Some indispensable advice from filmmaker friends Dana Nachman, John Burd, and Dana Sorman (and Ruth Miller, who is hands-down the best non-union proofreader in the industry) yielded a gorgeous new draft at the beginning of the year.

Q: What kind of software did you use to write the script, if any? What other kinds of writing software do you use?

A: I feel like I’m sort of obligated to plug Final Draft here, but they really are the best. The only other writing software I use is Daiso spiral notebooks and Pilot V5 pens.

Q: Do you write every day? How many hours per day?

A: I think it’s important for a writer to write virtually constantly (you are what you do and all that), but honestly, I find the reverse to be nearly as valuable. I write six days a week, but I also try to find plenty of time for reading: scripts, essays, the news, books. My bedside table looks like a Jenga tower. As important as it is to produce good content, it’s also essential to take in good content.

Q: Do you ever get writer's block? If so, how do you deal with that?

A: Everyone gets writer’s block. It’s like a drummer getting callouses or an offensive lineman getting concussions. But in my experience, getting past the myth that it’s only possible to write well when you’re “inspired” is a major weapon against writer’s block. And whenever I can, I get out of town to write - Los Angeles is the perfect place for writers to live, but it’s also a breeding ground for demons. Of course, the main idea is to kill the distractions and cultivate self-discipline, which you don’t have to drive all the way to Baja to do. Though if we’re being honest, the best way to deal with writer’s block is an ocean view and two ounces of Oban.
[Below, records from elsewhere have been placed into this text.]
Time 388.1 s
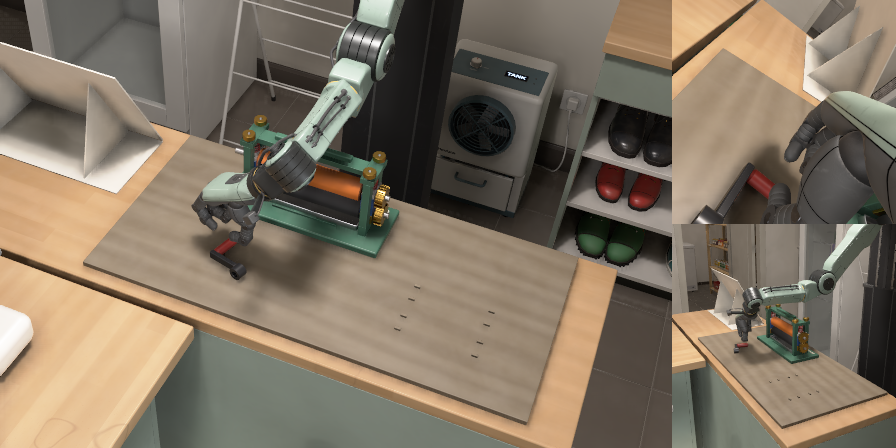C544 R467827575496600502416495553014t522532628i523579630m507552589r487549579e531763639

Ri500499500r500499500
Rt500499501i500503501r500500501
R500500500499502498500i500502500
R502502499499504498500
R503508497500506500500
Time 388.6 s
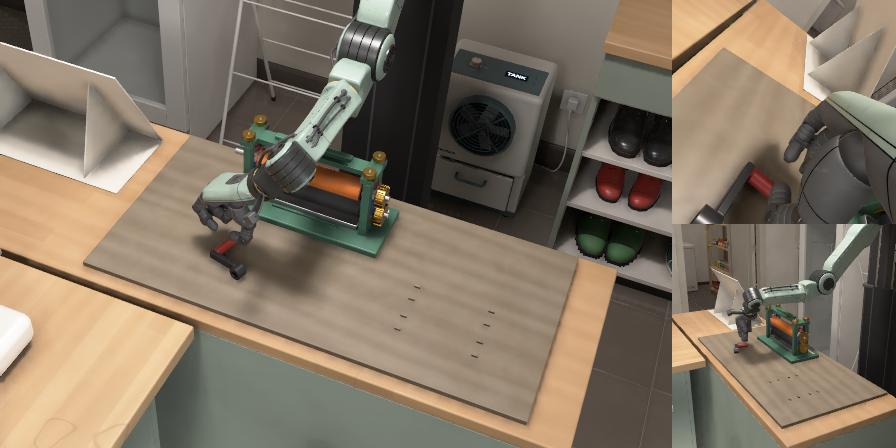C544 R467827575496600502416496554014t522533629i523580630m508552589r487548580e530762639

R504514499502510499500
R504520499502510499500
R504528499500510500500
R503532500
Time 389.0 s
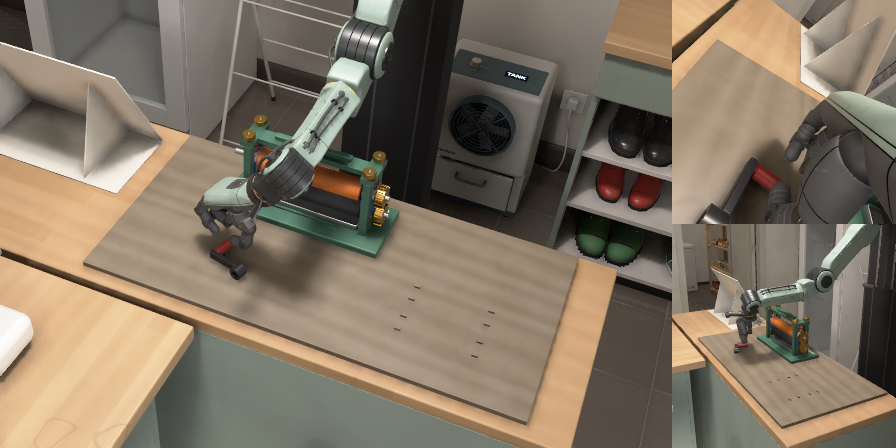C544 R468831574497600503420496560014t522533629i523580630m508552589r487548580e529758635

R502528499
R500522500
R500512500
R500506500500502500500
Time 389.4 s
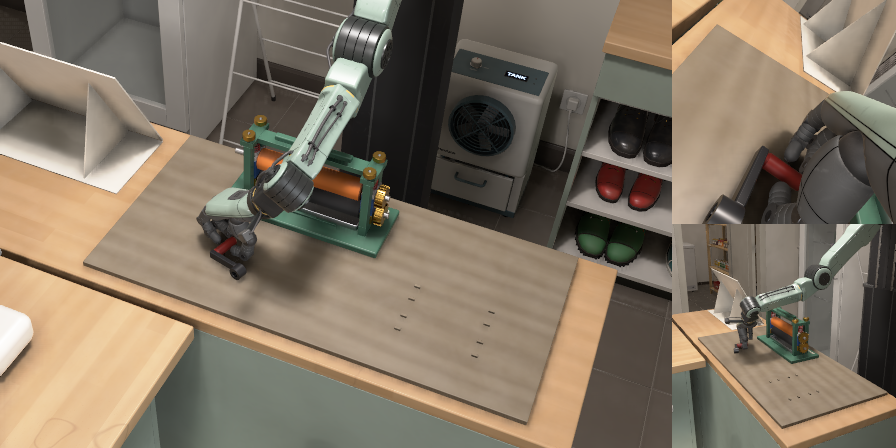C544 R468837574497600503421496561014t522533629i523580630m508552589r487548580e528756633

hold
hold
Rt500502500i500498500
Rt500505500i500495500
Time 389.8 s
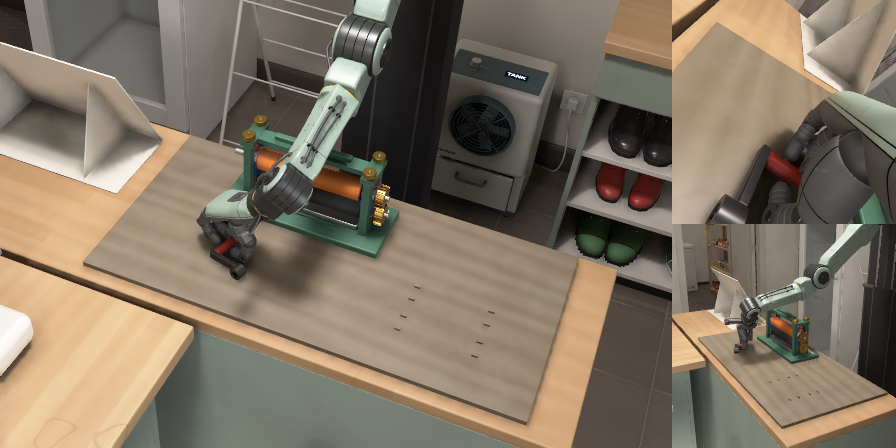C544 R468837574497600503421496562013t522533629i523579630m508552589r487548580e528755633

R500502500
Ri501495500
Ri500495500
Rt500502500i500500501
Q: What's your background? Have you written any other screenplays or television scripts?

A: I cut my teeth playwriting on the east coast, then converted to screenwriting when I moved west. There are also a lot of unusual jobs in my past, from working as an EMT to boxing to music to working with refugees while living in Moscow. All of these experiences have helped to shape my work, which tends to skew dark, playful, language-driven, and diverse.
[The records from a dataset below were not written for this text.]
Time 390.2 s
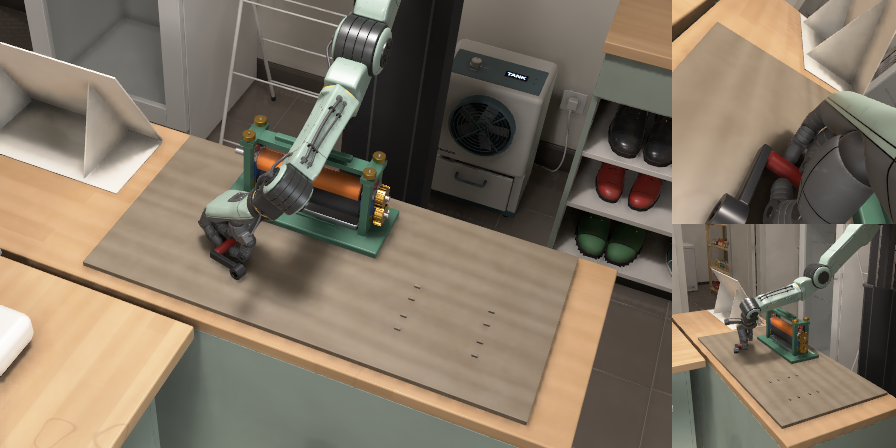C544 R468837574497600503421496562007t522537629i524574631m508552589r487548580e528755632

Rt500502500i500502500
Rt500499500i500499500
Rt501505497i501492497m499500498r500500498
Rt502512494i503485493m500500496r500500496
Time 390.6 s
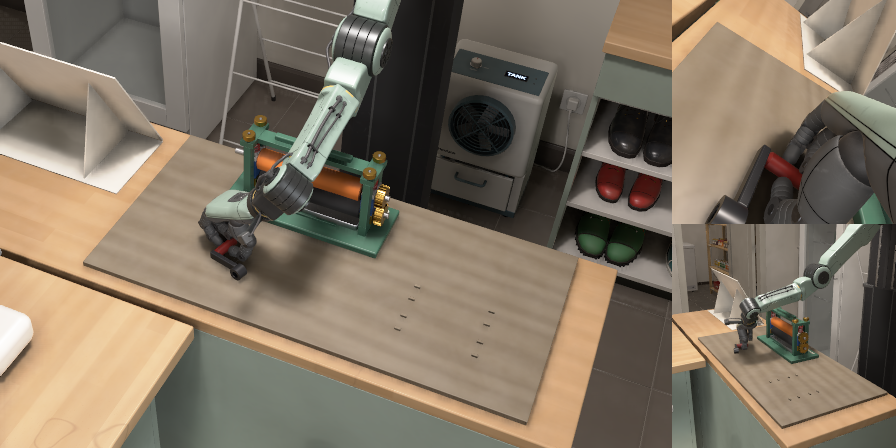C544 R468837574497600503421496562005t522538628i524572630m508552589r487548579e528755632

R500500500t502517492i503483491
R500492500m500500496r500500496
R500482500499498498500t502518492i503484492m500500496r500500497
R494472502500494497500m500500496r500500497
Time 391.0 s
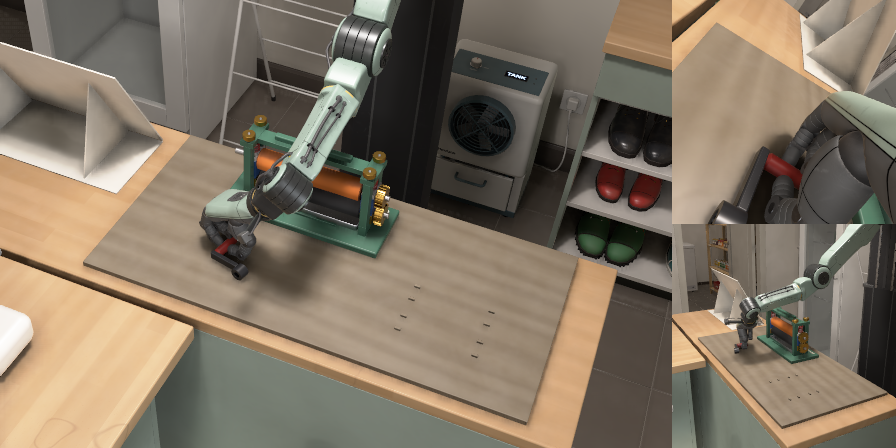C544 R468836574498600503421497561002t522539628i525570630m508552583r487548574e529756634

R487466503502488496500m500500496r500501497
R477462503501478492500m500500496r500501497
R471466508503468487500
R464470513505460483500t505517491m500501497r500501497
I currently have a feature in pre-production, and a couple other scripts in earlier phases of development. Meanwhile, Nightingale is still up for grabs and getting some positive buzz, so I’m excited to see where that goes.
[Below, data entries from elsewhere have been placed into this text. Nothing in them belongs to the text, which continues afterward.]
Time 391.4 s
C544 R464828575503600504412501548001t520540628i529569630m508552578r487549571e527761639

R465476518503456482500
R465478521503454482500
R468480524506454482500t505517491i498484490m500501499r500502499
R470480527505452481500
Q: Do you live in Los Angeles? If not, do you have any plans to move there?

A: I currently live in Los Angeles. It’s mad fun (and a virtual necessity for a writer), but I’ll know I’ve really made it when I can just take Skype meetings from an undisclosed location.

Q: What's next? Are you working on a new script?

A: Absolutely. I’ve got a couple of TV projects in the works as well as a new feature, a professional sports-centric family drama. (Incidentally, if anyone has a +1 insider pass for any west coast NFL games this season, please contact me.) I’ve also been dabbling in literary writing across multiple genres, and am hoping to find a solid rep here in LA.

Overall, it’s an exciting time. I can’t wait to see what comes next.